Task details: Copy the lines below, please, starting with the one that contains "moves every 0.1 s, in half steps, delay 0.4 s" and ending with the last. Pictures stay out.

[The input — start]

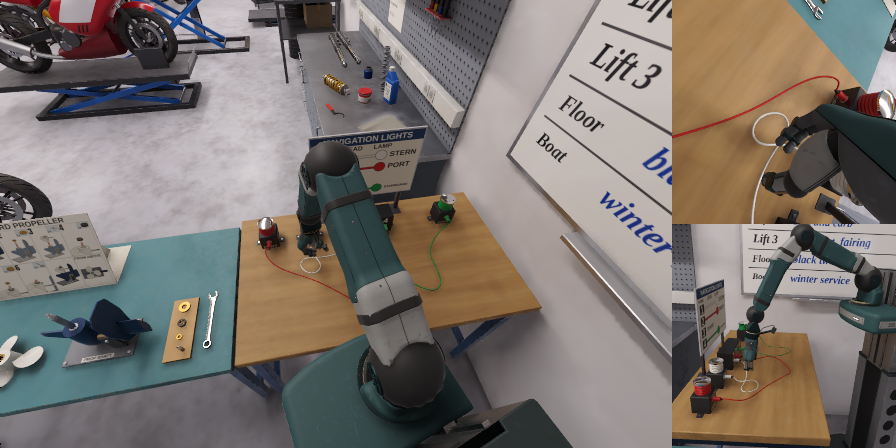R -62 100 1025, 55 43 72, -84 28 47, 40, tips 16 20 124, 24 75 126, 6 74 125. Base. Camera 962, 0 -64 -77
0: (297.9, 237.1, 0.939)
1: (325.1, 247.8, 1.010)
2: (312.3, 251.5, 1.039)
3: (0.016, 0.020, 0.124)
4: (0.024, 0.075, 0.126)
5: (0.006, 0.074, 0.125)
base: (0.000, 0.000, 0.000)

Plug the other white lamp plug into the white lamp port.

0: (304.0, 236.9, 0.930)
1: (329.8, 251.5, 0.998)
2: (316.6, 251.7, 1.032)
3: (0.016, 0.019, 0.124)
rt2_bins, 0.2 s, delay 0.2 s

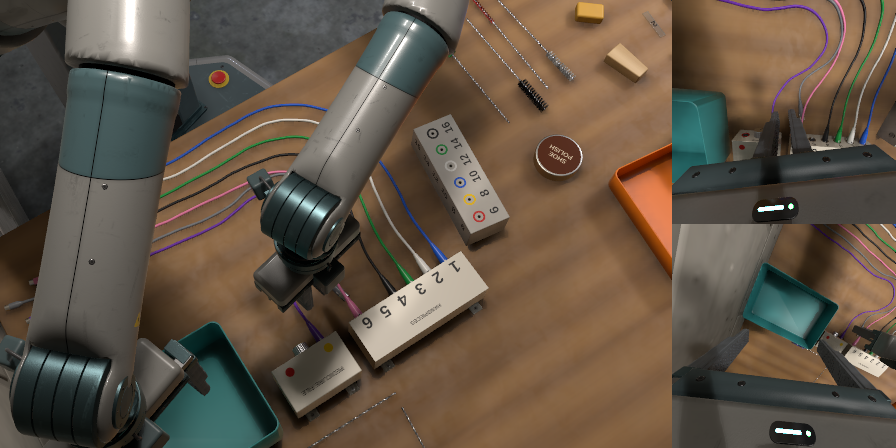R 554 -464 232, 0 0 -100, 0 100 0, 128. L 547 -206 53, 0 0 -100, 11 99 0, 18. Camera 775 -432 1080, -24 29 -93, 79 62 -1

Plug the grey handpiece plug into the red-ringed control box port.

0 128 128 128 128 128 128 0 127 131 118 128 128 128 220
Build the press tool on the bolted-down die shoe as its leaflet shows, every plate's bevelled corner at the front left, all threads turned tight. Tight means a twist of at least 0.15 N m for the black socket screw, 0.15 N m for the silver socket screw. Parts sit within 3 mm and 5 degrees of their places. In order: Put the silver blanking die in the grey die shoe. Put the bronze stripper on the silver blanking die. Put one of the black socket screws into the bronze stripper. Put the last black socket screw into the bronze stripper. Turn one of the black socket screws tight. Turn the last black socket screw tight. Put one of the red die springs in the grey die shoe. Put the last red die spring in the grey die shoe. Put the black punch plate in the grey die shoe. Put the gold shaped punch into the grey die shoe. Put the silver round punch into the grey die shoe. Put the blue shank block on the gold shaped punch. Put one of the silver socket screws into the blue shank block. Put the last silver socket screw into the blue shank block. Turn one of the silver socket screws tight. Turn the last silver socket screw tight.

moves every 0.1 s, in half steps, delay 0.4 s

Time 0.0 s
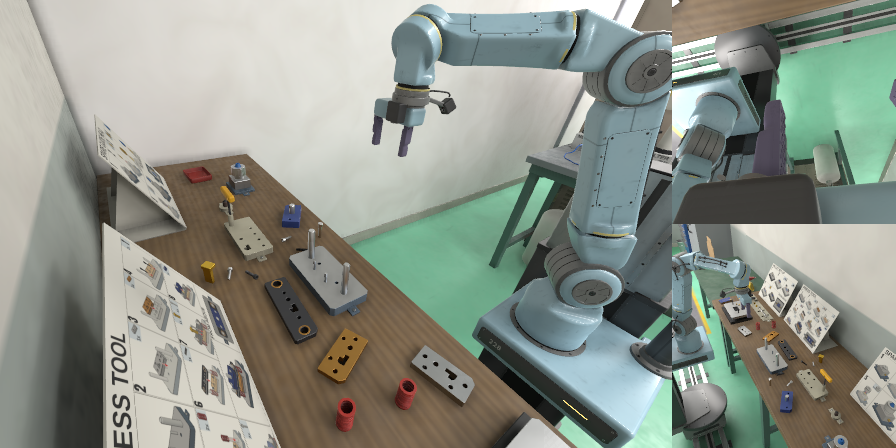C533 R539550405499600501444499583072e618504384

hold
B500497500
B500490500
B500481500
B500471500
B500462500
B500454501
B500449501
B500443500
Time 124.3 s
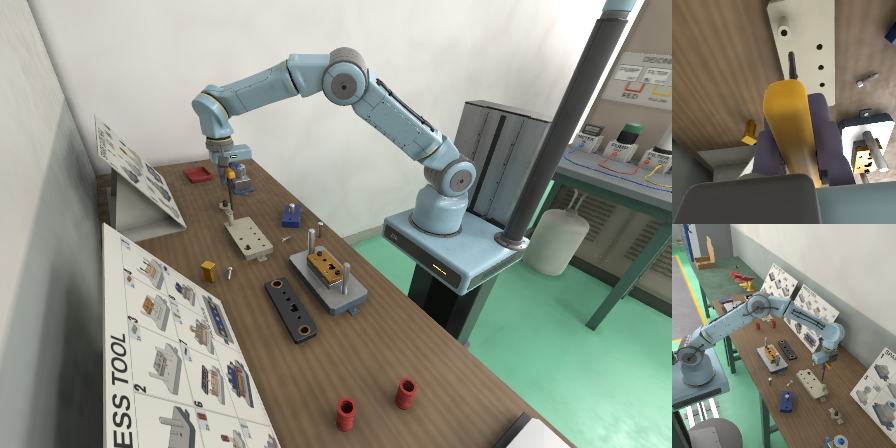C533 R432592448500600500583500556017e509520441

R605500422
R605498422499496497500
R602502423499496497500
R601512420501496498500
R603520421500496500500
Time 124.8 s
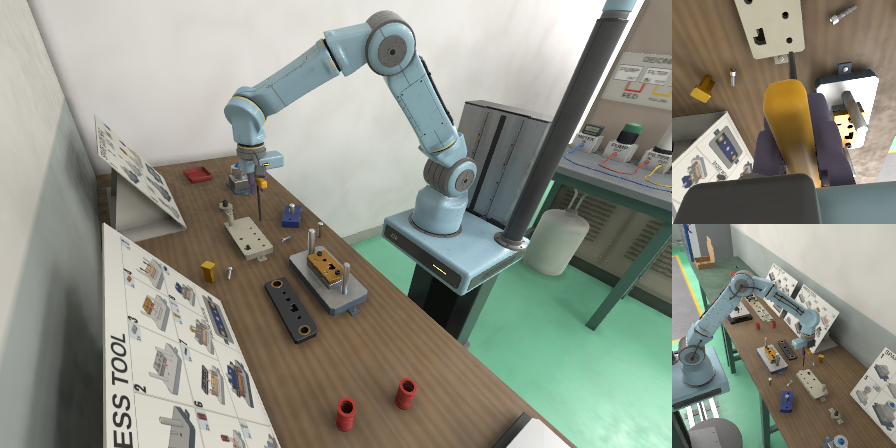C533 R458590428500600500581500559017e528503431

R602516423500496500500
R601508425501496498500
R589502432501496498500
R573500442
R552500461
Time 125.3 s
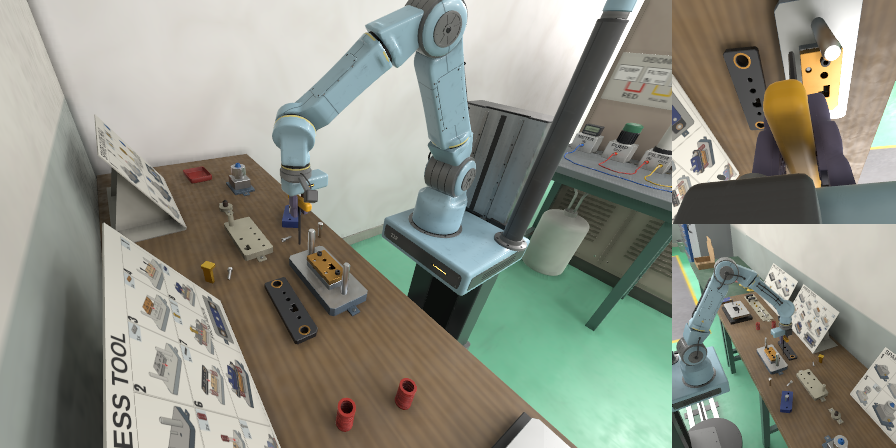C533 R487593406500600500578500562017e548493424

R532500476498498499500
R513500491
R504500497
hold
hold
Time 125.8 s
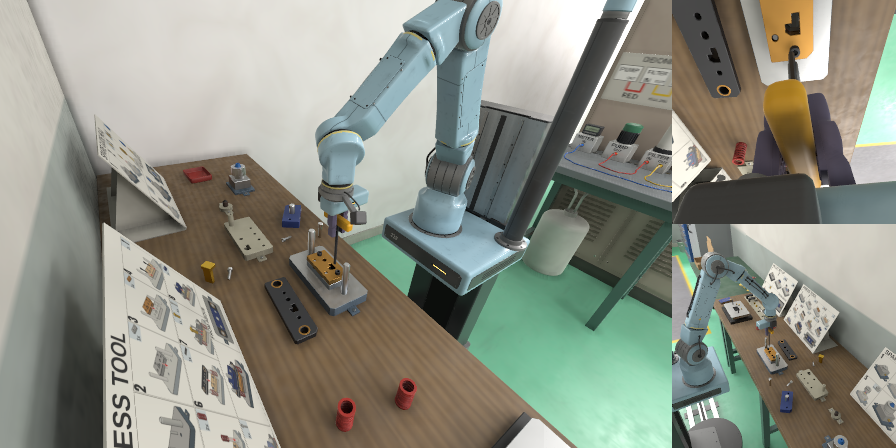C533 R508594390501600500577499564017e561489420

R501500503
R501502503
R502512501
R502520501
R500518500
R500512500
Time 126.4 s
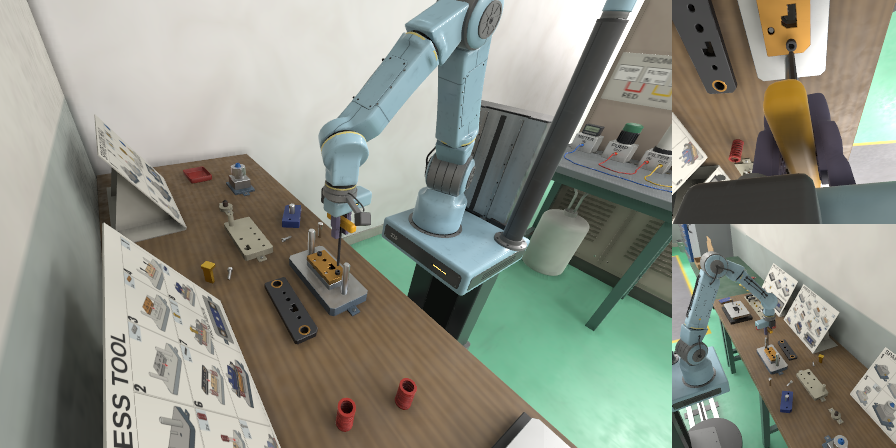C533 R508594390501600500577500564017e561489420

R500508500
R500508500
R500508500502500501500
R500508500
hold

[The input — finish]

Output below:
moves every 0.1 s, in half steps, delay 0.4 s

Time 0.0 s
C533 R539550405499600501444499583072e618504384

hold
B500497500
B500490500
B500481500
B500471500
B500462500
B500454501
B500449501
B500443500
Time 124.3 s
C533 R432592448500600500583500556017e509520441

R605500422
R605498422499496497500
R602502423499496497500
R601512420501496498500
R603520421500496500500
Time 124.8 s
C533 R458590428500600500581500559017e528503431

R602516423500496500500
R601508425501496498500
R589502432501496498500
R573500442
R552500461
Time 125.3 s
C533 R487593406500600500578500562017e548493424

R532500476498498499500
R513500491
R504500497
hold
hold
Time 125.8 s
C533 R508594390501600500577499564017e561489420

R501500503
R501502503
R502512501
R502520501
R500518500
R500512500
Time 126.4 s
C533 R508594390501600500577500564017e561489420

R500508500
R500508500
R500508500502500501500
R500508500
hold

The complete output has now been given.